Am Do., 23. Aug. 2018 um 14:21 Uhr schrieb Michal Hocko <mhocko@suse.com>:

> On Thu 23-08-18 14:10:28, Vlastimil Babka wrote:
> > On 08/22/2018 10:02 PM, Marinko Catovic wrote:
> > >> It might be also interesting to do in the problematic state, instead
> of
> > >> dropping caches:
> > >>
> > >> - save snapshot of /proc/vmstat and /proc/pagetypeinfo
> > >> - echo 1 > /proc/sys/vm/compact_memory
> > >> - save new snapshot of /proc/vmstat and /proc/pagetypeinfo
> > >
> > > There was just a worstcase in progress, about 100MB/10GB were used,
> > > super-low perfomance, but could not see any improvement there after
> echo 1,
> > > I watches this for about 3 minutes, the cache usage did not change.
> > >
> > > pagetypeinfo before echo https://pastebin.com/MjSgiMRL
> > > pagetypeinfo 3min after echo https://pastebin.com/uWM6xGDd
> > >
> > > vmstat before echo https://pastebin.com/TjYSKNdE
> > > vmstat 3min after echo https://pastebin.com/MqTibEKi
> >
> > OK, that confirms compaction is useless here. Thanks.
> >
> > It also shows that all orders except order-9 are in fact plentiful.

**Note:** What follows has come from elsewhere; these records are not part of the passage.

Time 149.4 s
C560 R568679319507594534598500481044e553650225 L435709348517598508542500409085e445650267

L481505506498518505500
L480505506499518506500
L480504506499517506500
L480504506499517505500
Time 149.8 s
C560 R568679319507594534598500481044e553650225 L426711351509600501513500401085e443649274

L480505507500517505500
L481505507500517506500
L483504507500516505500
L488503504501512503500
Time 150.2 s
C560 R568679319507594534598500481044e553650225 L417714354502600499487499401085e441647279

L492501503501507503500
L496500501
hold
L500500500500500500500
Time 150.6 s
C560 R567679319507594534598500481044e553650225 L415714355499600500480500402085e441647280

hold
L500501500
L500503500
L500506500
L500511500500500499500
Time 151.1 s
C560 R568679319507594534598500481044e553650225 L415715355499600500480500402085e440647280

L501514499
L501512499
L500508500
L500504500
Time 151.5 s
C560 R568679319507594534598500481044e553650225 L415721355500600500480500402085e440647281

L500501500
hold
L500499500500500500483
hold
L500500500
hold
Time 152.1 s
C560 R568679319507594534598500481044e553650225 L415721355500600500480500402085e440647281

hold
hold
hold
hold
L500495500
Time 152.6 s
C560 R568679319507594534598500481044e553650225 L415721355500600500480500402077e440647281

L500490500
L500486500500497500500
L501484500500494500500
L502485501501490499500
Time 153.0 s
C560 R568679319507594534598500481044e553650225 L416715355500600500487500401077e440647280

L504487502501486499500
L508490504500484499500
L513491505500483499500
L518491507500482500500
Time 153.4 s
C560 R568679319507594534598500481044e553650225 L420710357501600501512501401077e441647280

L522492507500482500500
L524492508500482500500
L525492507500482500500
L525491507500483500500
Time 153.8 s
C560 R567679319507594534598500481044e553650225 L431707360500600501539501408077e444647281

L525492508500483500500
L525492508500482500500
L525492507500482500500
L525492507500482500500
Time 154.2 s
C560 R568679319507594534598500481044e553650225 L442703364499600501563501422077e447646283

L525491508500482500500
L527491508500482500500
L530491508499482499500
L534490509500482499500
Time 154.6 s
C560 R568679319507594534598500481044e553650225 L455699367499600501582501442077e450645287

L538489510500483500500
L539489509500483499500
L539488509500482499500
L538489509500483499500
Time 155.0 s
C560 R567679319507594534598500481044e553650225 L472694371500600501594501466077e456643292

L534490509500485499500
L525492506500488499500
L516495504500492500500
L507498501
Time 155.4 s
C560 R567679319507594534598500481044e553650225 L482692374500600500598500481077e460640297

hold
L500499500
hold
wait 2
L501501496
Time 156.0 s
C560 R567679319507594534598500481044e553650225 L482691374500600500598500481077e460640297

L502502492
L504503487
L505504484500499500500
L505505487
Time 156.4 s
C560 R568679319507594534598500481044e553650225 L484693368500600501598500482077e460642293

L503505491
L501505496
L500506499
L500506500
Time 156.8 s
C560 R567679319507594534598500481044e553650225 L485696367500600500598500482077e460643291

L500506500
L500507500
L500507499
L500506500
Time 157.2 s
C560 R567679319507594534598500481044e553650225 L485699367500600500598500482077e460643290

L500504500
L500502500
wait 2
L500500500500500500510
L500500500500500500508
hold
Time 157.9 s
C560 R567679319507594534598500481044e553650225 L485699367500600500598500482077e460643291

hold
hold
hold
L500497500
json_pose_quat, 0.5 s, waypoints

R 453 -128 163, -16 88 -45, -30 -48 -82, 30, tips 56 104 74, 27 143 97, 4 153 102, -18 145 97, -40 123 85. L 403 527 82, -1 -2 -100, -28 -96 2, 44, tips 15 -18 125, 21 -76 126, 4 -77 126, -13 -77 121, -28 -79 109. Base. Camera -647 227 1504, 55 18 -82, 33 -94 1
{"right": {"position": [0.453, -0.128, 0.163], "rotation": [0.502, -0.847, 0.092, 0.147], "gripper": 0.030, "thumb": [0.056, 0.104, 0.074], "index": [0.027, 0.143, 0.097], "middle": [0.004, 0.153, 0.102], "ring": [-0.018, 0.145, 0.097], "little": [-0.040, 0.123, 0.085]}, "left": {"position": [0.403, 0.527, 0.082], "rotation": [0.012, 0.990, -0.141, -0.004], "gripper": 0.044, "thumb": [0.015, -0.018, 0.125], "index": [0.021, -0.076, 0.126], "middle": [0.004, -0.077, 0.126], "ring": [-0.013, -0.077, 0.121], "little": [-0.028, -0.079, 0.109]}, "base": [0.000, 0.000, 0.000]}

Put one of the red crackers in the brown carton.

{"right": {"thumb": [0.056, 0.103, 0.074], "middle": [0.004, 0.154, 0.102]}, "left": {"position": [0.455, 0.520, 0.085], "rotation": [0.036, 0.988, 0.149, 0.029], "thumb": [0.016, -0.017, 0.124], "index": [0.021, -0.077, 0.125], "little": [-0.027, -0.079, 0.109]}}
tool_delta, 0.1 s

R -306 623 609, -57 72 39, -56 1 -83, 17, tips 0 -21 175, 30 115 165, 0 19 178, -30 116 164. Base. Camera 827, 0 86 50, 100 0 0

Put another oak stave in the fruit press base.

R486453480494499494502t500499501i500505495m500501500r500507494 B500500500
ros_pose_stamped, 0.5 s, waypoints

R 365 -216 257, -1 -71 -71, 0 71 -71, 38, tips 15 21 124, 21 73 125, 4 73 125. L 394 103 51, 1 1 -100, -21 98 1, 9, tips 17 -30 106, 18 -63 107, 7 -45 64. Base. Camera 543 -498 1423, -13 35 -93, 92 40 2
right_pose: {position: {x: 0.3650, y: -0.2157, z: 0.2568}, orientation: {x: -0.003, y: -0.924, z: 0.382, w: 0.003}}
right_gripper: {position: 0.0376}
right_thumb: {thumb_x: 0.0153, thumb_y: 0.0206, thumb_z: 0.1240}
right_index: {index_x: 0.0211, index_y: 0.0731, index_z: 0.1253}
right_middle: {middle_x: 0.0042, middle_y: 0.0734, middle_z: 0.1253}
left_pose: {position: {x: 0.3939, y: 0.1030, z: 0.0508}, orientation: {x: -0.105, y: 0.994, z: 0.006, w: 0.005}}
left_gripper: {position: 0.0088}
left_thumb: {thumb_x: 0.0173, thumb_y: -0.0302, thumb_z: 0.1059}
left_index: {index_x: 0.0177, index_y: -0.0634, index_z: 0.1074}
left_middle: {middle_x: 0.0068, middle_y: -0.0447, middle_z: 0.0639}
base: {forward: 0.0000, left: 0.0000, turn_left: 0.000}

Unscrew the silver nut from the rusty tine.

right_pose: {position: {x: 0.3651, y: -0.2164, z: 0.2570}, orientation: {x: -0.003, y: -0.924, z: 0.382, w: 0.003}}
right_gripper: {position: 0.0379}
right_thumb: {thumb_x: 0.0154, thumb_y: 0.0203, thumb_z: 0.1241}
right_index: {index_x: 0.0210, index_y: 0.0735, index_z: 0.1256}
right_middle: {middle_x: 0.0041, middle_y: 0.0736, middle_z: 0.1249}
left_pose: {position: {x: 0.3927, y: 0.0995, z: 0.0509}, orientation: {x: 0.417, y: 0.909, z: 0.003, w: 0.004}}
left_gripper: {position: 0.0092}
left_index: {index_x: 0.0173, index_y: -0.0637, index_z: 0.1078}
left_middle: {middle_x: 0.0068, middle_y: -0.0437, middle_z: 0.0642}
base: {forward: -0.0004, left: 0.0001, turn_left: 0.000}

> > Michal's earlier summary of the trace shows that most allocations are up
> > to order-3 and should be fine, the exception is THP:
> >
> >     277 9 GFP_TRANSHUGE|__GFP_THISNODE
>
> But please note that this is not from the time when the page cache
> dropped to the observed values. So we do not know what happened at the
> time.
>
> Anyway 277 THP pages paging out such a large page cache amount would be
> more than unexpected even for explicitly costly THP fault in methods.
> --
> Michal Hocko
> SUSE Labs
>